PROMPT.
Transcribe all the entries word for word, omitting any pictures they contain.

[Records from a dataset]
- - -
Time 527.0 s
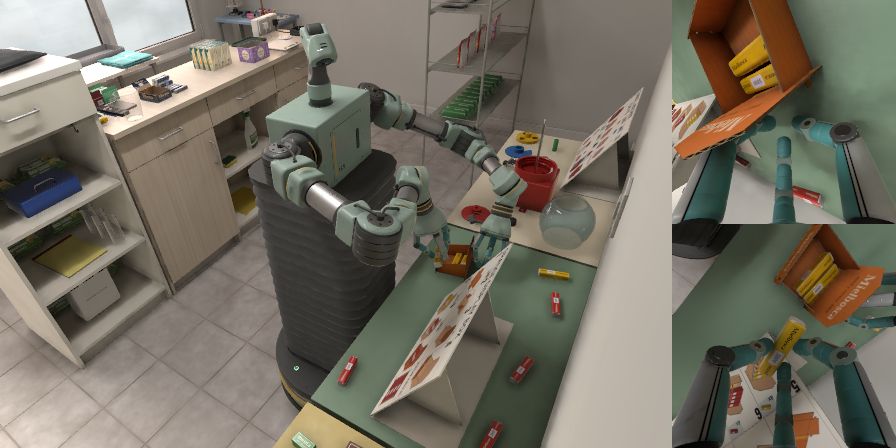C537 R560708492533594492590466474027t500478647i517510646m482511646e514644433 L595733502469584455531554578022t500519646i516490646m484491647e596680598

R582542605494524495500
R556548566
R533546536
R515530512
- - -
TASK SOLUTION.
Time 527.0 s
C537 R560708492533594492590466474027t500478647i517510646m482511646e514644433 L595733502469584455531554578022t500519646i516490646m484491647e596680598

R582542605494524495500
R556548566
R533546536
R515530512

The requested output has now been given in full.